<!-- TITLE: Corpus analysis -->
<!-- SUBTITLE: a world of possibilities; data and methods -->
# Datasets
+ [SubIMDB](http://ghpaetzold.github.io/subimdb/) is an *amazing* source of data from subtitles. Some 38k movies and series subtitles.
+ [OpenSubtitles2018](http://opus.nlpl.eu/OpenSubtitles2018.php) might also be good, but I didn't try it
+ [A huge community-curated list](https://github.com/niderhoff/nlp-datasets)
+ Common Crawl Corpus: web crawl data composed of over 5 billion web pages (541 TB)
+ Google Web 5gram: contains English word n-grams and their observed frequency counts (24 GB)
+ Jeopardy: archive of 216,930 past Jeopardy questions (53 MB)
+ Reddit Comments: every publicly available reddit comment as of july 2015. 1.7 billion comments (250 GB)
+ SMS Spam Collection: 5,574 English, real and non-enconded SMS messages, tagged according being legitimate (ham) or spam. (200 KB)
+ Wikipedia Extraction (WEX): a processed dump of english language wikipedia (66 GB)
+ Youtube: 1.7 million youtube videos descriptions (torrent)
+ Song lyrics!
+ [musiXmatch](http://millionsongdataset.com/musixmatch/) gives word-counts for the top 500 words across all of 237,662 songs
+ This is from a website, which seems to have, like, all the songs...
+ [Billboard 1965 - 2015](https://www.kaggle.com/rakannimer/billboard-lyrics)
# Software
## Voyant Tools is the best!
https://voyant-tools.org/
and for info, https://voyant-tools.org/docs/#!/guide/about
## CorText
This online tool is simple, convenient, and powerful. From "word nets" to word2vec encodings, it goes pretty far considering it's a *free service*. I [described this in some detail on Twitter](https://twitter.com/SomeKindOfAlec/status/1179842840228253696), and highly recommend.
## AntConc
To test this tool, I've combined all the NYT obituaries into text files by year, sorted by their publication date.
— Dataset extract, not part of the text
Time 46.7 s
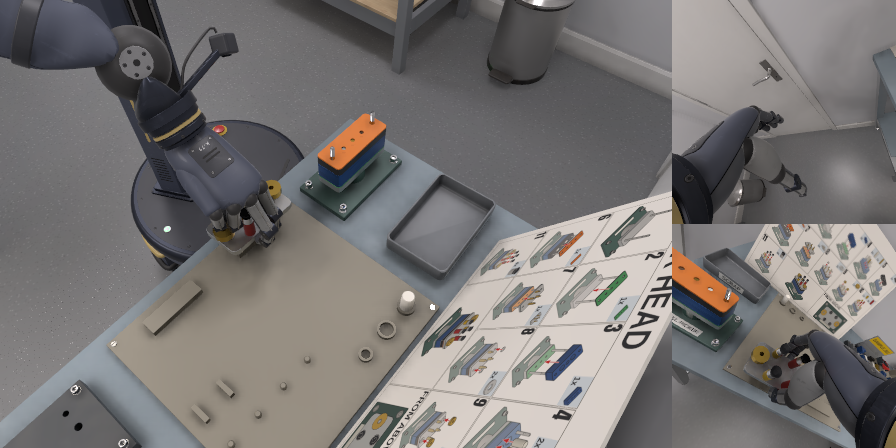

The tool can run most things in a reasonable amount of time on *one year* segments. It seems if I want to do a multi-year analysis I need to cut down on the number of obituaries in each text file, for example only outputting every 10th obituary or filtering by a key word or concept.
| Description | Screenshot |
|--------|-------------|
|We can usefully look for common multi-word phrases, and use them for further analysis.<br>The software keeps track of frequency, but also some measure of "importance"| ![Antconc Common Tuples](/uploads/antconc-common-tuples.png "Antconc Common Tuples"){.align-center} |
|Searching for a sequence of words will return a list sorted by the next few words. Quite useful.<br>Allows for a very high-level reading of the text, similar to the [word tree, inside CorText](https://twitter.com/SomeKindOfAlec/status/1179842856959332352).| ![Antconc Hewaswhat](/uploads/antconc-hewaswhat.png "Antconc Hewaswhat"){.align-center} |
| We can also do a more formal analysis of the context of a phrase. <br> We can specify a range to the right or left, and the software presents some "stat". | ![Antconc Collocates](/uploads/antconc-collocates.png "Antconc Collocates"){.align-center} |
## CoQuery
[link](https://www.coquery.org/download/index.html)
Here are just a few of the great purported features of this software:
+ Use the corpus manager to install one of the supported corpora
+ Build your own corpus from PDF, MS Word, OpenDocument, HTML, or plain text files
+ Filter your query for example by year, genre, or speaker gender
+ Choose which corpus features will be included in your query results
+ View every token that matches your query within its context
I'll document what happens when I drop in a large subtitles file, about 500MB, including ~36k movies. It's from SubIMDB.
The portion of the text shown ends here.